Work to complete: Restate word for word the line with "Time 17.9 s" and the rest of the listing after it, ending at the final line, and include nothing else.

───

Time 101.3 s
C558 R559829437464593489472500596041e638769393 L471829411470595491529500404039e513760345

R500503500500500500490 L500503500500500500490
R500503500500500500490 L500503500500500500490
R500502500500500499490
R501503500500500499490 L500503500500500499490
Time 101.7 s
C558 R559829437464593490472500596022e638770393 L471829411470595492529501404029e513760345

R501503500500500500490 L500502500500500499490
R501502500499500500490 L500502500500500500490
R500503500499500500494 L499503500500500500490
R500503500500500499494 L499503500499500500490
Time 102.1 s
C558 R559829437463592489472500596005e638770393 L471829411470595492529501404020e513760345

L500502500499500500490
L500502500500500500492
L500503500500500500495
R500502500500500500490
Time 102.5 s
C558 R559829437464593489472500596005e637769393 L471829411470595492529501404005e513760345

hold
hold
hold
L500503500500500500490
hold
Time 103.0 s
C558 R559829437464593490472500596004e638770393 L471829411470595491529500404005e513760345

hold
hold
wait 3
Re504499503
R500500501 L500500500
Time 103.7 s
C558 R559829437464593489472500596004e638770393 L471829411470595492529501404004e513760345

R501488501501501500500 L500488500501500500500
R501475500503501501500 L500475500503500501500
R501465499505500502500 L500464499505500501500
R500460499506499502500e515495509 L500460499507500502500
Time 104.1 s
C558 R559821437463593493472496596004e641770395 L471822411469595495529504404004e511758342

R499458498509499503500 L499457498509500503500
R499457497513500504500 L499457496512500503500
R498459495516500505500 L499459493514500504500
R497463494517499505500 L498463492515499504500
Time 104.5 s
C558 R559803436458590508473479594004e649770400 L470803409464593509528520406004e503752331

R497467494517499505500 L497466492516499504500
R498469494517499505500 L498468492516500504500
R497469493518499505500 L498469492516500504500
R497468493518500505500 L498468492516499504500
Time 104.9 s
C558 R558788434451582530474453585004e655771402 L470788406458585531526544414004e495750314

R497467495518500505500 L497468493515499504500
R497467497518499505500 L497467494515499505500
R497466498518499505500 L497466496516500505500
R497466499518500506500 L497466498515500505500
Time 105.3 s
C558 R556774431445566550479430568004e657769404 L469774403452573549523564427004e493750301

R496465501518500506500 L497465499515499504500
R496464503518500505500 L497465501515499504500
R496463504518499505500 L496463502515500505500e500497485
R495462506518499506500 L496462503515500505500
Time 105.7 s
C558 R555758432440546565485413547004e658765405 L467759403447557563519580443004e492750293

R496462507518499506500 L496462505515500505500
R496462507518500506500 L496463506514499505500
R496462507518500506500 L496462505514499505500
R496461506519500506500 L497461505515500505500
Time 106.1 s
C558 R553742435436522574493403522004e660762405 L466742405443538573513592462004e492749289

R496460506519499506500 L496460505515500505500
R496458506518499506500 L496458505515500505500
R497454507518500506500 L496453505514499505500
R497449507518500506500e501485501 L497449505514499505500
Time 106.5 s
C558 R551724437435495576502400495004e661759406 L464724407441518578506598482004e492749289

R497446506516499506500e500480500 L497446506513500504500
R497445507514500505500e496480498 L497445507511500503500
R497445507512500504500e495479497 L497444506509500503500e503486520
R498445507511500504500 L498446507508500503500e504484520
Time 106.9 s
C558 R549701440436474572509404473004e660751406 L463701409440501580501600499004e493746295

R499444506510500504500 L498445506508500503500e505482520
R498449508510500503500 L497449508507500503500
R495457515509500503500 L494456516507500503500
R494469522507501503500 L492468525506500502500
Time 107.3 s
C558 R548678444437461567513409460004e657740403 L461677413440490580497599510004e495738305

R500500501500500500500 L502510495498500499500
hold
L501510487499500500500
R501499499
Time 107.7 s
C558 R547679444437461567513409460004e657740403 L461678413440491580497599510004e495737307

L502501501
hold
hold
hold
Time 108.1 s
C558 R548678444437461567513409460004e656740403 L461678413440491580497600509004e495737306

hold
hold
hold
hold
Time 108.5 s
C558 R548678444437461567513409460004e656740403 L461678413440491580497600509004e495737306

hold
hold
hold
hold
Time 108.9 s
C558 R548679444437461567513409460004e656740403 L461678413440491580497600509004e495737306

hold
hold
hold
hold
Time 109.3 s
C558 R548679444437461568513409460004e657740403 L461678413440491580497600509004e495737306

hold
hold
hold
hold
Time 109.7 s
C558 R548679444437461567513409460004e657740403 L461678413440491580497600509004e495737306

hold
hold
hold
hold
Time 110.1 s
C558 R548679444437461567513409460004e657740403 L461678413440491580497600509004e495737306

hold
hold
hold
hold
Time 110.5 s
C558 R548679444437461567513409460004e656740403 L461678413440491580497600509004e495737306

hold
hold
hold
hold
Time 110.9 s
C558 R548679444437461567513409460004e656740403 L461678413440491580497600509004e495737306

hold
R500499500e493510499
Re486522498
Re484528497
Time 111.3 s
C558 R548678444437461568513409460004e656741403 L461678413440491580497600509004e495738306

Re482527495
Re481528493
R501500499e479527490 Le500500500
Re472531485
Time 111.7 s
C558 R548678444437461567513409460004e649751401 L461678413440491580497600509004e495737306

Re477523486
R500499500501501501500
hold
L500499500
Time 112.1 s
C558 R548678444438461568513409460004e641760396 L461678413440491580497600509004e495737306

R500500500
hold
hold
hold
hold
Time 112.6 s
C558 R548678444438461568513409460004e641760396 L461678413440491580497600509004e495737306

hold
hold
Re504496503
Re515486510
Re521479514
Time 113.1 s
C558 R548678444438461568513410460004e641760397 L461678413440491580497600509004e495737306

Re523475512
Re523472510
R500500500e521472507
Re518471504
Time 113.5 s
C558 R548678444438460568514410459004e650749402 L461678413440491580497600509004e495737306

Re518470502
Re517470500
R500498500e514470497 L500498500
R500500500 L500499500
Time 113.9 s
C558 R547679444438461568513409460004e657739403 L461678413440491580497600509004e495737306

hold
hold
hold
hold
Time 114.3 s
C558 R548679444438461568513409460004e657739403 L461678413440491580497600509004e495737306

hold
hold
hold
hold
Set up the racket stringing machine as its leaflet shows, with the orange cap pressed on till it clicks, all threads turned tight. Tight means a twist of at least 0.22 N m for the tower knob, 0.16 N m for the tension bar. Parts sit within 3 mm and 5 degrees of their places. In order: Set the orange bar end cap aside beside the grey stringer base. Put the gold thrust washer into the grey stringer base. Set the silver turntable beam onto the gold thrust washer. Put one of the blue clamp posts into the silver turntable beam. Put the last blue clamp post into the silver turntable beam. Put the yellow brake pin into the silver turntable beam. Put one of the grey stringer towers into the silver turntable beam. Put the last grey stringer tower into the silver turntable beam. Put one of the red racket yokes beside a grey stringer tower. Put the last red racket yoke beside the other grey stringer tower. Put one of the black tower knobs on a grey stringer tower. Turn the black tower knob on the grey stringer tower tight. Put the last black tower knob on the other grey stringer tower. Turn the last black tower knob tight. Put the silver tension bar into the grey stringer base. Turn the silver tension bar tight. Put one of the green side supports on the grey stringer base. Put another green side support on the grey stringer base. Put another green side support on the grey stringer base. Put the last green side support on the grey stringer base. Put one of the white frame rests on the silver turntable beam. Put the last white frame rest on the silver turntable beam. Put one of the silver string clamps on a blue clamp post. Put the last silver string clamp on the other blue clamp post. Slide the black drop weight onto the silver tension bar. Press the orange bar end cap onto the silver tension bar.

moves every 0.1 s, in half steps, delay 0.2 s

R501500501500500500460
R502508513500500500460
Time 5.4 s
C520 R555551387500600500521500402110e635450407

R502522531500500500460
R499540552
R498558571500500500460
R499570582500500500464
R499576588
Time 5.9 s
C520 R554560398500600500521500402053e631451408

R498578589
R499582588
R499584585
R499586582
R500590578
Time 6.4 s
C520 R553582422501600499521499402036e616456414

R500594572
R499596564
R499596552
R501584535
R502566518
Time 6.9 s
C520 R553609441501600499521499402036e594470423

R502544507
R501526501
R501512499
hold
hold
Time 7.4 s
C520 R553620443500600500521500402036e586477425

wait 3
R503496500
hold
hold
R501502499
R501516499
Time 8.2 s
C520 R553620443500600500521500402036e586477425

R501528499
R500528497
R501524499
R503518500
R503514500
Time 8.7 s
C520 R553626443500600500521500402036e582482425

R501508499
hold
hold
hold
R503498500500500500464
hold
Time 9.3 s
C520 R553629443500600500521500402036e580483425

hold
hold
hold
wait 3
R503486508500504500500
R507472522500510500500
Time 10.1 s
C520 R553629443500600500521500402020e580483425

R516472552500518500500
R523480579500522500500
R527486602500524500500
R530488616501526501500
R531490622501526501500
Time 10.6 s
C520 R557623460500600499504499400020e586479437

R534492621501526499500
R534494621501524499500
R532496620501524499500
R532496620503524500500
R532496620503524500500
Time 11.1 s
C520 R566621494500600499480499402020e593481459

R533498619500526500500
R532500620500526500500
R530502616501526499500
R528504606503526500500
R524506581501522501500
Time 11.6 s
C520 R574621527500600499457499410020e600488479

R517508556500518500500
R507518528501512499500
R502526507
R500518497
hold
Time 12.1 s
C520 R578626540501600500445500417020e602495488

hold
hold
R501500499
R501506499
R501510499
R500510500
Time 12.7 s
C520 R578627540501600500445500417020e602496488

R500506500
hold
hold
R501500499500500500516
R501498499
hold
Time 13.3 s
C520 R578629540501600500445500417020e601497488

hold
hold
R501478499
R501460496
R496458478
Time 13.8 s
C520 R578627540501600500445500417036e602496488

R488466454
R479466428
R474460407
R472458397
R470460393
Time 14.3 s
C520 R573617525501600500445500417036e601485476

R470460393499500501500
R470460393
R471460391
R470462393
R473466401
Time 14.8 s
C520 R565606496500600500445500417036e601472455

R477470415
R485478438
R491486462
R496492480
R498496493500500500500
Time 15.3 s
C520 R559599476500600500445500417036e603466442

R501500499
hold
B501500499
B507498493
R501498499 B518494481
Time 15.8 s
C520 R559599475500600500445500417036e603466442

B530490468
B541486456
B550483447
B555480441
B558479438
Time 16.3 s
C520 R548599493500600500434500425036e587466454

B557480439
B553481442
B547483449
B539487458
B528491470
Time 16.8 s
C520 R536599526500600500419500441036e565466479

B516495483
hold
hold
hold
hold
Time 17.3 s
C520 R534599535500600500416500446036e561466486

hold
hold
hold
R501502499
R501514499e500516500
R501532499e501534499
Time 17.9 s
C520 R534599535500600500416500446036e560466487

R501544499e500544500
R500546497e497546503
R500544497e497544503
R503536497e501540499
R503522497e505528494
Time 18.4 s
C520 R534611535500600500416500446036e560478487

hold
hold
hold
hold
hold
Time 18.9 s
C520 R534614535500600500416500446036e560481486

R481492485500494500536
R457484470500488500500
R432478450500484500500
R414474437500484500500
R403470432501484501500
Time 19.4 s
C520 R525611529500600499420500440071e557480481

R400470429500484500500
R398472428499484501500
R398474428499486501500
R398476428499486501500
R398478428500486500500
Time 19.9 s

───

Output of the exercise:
Time 17.9 s
C520 R534599535500600500416500446036e560466487

R501544499e500544500
R500546497e497546503
R500544497e497544503
R503536497e501540499
R503522497e505528494
Time 18.4 s
C520 R534611535500600500416500446036e560478487

hold
hold
hold
hold
hold
Time 18.9 s
C520 R534614535500600500416500446036e560481486

R481492485500494500536
R457484470500488500500
R432478450500484500500
R414474437500484500500
R403470432501484501500
Time 19.4 s
C520 R525611529500600499420500440071e557480481

R400470429500484500500
R398472428499484501500
R398474428499486501500
R398476428499486501500
R398478428500486500500
Time 19.9 s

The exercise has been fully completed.